Если избавиться от парадоксальности можно, что называется, малой кровью, зачем предпринимать более радикальные репрессивные для мышления шаги? Если разрешить противоречия можно за счет приостановки действия одной из форм автореферентности, зачем тогда устанавливать запрет на автореферентность в целом? Радикальный запрет, во-первых, оказывается необоснованным. Исходя из парадоксальности одной частной формы автореферентности, делается неправомерное индуктивное обобщение о парадоксальности авторефрентных суждений в целом. И во-вторых, радикальный запрет на автореферентность просто вредит мышлению, ибо ограничивает возможности рациональной деятельности. Концепция формального реализма предлагает установить лапидарный запрет на автореферентность. Мышление должно воздерживаться от продуцирования отрицательных автореферентных суждений.
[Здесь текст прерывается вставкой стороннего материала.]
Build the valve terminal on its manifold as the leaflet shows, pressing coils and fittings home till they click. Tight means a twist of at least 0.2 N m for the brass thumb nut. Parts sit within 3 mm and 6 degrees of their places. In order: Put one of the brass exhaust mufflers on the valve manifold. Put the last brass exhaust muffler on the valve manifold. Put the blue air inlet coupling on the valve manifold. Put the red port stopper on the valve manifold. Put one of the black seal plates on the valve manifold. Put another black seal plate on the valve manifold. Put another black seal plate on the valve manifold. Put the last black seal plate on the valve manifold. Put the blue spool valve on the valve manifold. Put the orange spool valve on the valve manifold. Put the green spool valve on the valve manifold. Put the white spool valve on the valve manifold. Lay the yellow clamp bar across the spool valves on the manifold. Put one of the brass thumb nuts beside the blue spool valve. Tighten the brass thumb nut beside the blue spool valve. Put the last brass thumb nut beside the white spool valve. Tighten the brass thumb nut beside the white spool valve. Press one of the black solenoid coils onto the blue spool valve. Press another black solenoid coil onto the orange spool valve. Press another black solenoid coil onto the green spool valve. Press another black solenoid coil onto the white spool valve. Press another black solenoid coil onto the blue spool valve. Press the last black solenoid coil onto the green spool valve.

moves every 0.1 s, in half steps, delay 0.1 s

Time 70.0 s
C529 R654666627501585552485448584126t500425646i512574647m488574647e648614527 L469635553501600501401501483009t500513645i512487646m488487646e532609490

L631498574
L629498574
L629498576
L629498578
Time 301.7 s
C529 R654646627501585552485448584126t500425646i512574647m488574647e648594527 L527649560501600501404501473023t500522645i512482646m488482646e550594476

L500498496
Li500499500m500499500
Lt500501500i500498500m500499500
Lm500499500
Устранение явления негативной автореферентности достаточно для преодоления парадоксальности мышления в автореферентной среде.
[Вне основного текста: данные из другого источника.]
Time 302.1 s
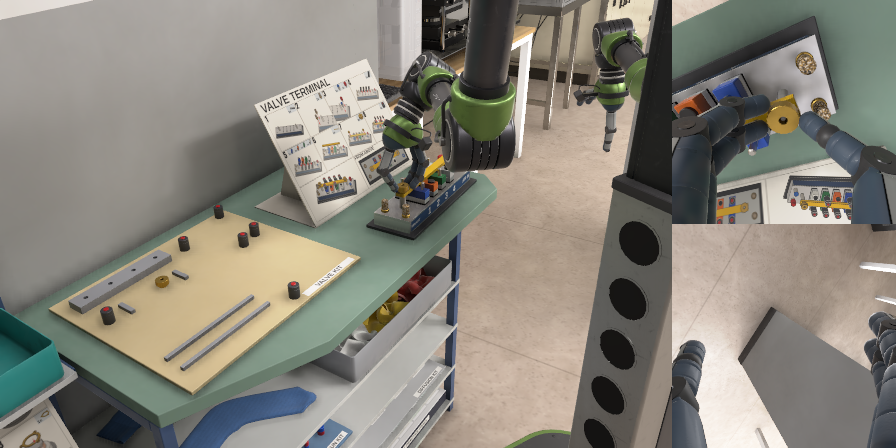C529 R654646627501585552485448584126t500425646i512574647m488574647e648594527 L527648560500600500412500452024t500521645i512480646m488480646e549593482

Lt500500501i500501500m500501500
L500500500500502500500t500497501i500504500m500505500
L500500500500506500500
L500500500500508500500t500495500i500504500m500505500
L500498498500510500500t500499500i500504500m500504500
В своей теории типов Б. Рассел устанавливает радикальный запрет на автореферентность: «Общность классов в мире не может быть классом в том же самом смысле, в котором последние являются классами. Так мы должны различать иерархию классов. Мы будем начинать с классов, которые всецело составлены из индивидов, это будет первым типом классов. Затем мы перейдём к классам, членами которых являются классы первого типа: это будет второй тип. Затем мы перейдём к классам, членами которых являются классы второго типа; это будет третий тип и т.д. Для класса одного типа невозможно быть или не быть идентичным с классом другого типа» [5. C. 90]. Для сферы суждений этот запрет будет формулироваться следующим образом: «... истинностная оценка должна релятивизиро-ваться относительно типа высказанных утверждений. Любое утверждение о высказываниях w-го типа само будет относиться к w+1-му типу и не должно включаться в класс оцениваемых высказываний» [6. C. 59]. В связи с выводами, которые мы сделали выше, по отношению к теории типов Б. Рассела возникают следующие вопросы. Если поводом для формулировки тезиса данной теории послужила парадоксальность, возникающая, например, при образовании класса всех стандартных классов, то зачем Б. Рассел так поспешил «разрубить Гордиев узел» и установил запрет на авто-референтность в целом, если можно было обойтись менее обширными ограничениями? Если же поводом для создания данной теории была парадоксальность,

5l

описанная в ‘Principia Mathematica’, то почему не был прояснен вопрос о различных видах парадоксов? Введение полного запрета на автореферентность на основании парадокса типа ‘Каталог’, конечно, избавляет от парадоксальности типа ‘Лжец’, но оказывается нерелевантным решением по отношению к той природе парадоксальности, которую мы фиксируем в рассуждениях типа ‘Лжец’ или ‘Брадобрей’.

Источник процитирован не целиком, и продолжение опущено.